Use the optional scale parameter to implicitly scale each column of
the matrix A by the values in the scale vector, computing the
truncated SVD of the column-scaled sweep(A,2,scale,FUN=`/`), or
equivalently, A %*% diag(1/scale), without explicitly forming the
scaled matrix. scale must be a non-zero vector of length equal
to the number of columns of A.
Use the optional center parameter to implicitly subtract the values
in the center vector from each column of A, computing the
truncated SVD of sweep(A,2,center,FUN=`-`),
without explicitly forming the centered matrix. This option may not be
used together with the general rank 1 deflation options. center
must be a vector of length equal to the number of columns of A.
This option may be used to efficiently compute principal components without
explicitly forming the centered matrix (which can, importantly, preserve
sparsity in the matrix). See the examples.

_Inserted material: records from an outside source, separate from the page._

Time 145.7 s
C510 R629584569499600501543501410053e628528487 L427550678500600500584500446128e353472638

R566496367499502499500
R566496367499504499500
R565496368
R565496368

Use the optional deflation parameters to compute the rank-one deflated
SVD of A - ds*du %*% t(dv), where
t(du) %*% A - ds * t(dv) == 0. For
example, the triple ds,du,dv may be a known singular value
and corresponding singular vectors. Or ds=1 and dv
and du represent a vector of column means of A and of ones,
respectively. This is a rarely used option, but it is used internally
by the center option and the two sets of parameters are
prevented from being used in combination.
Specify an optional alternative matrix multiplication operator in the
mult parameter. mult must be a function of two arguments,
and must handle both cases where one argument is a vector and the other
a matrix. See the examples. Special care must be taken when deflation
is also desired; see the package vignette for details.

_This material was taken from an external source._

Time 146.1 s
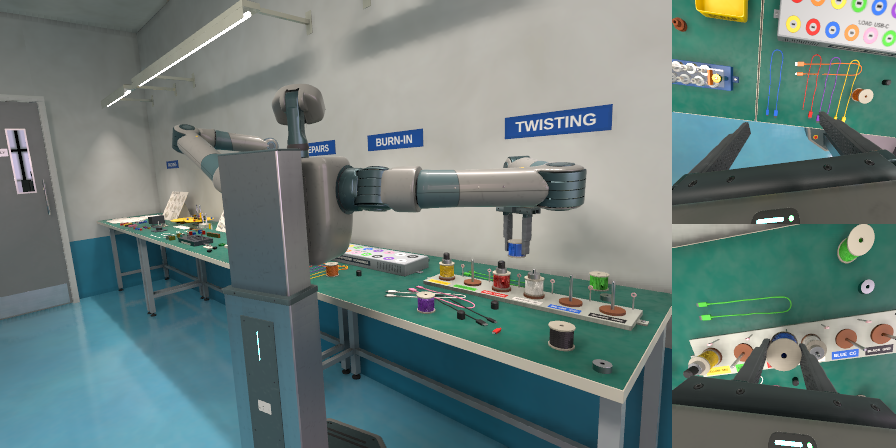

Use the v option to supply a starting vector for the iterative
method. A random vector is used by default. Optionally set v to
the ouput of a previous run of irlba to restart the method, adding
additional singular values/vectors without recomputing the already computed
subspace.
References
Augmented Implicitly Restarted Lanczos Bidiagonalization Methods, J. Baglama and L. Reichel, SIAM J. Sci. Comput. 2005.
See Also
svd, prcomp, partial_eigen
Examples
set.seed(1)
A <- matrix(runif(200),nrow=20)
S <- irlba(A)
S$d
# Compare with svd
svd(A)$d[1:5]
# Principal components
P <- irlba(A, nv=1, center=colMeans(A))
# Compare with prcomp (might vary up to sign)

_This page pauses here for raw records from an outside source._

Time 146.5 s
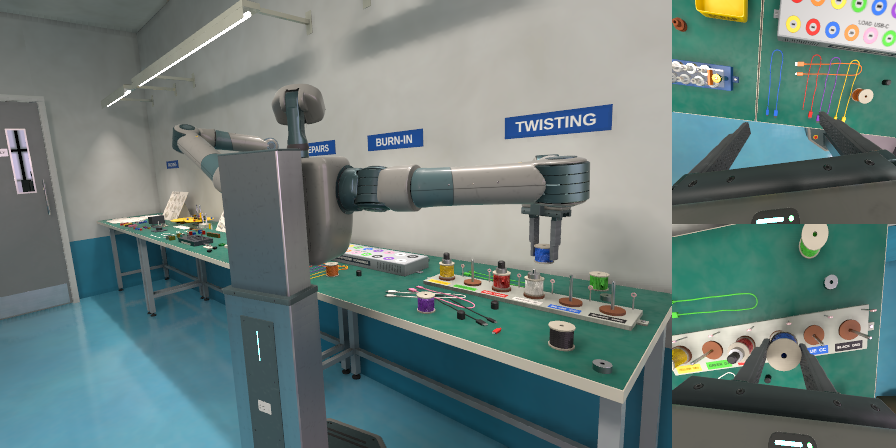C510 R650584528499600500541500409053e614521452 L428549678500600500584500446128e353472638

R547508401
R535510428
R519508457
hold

cbind(P$v, prcomp(A)$rotation[,1])
# A custom matrix multiplication function that scales the columns of A
# (cf the scale option). This function scales the columns of A to unit norm.
col_scale <- sqrt(apply(A,2,crossprod))
mult <- function(x,y)
{
# check if x is a plain, row or column vector
if (is.vector(x) || ncol(x)==1 || nrow(x)==1)
{
return((x %*% y)/col_scale)
}
# else x is the matrix
x %*% (y/col_scale)
}
irlba(A, 3, mult=mult)$d
# Compare with:
irlba(A, 3, scale=col_scale)$d
# Compare with:
svd(sweep(A,2,col_scale,FUN=`/`))$d[1:3]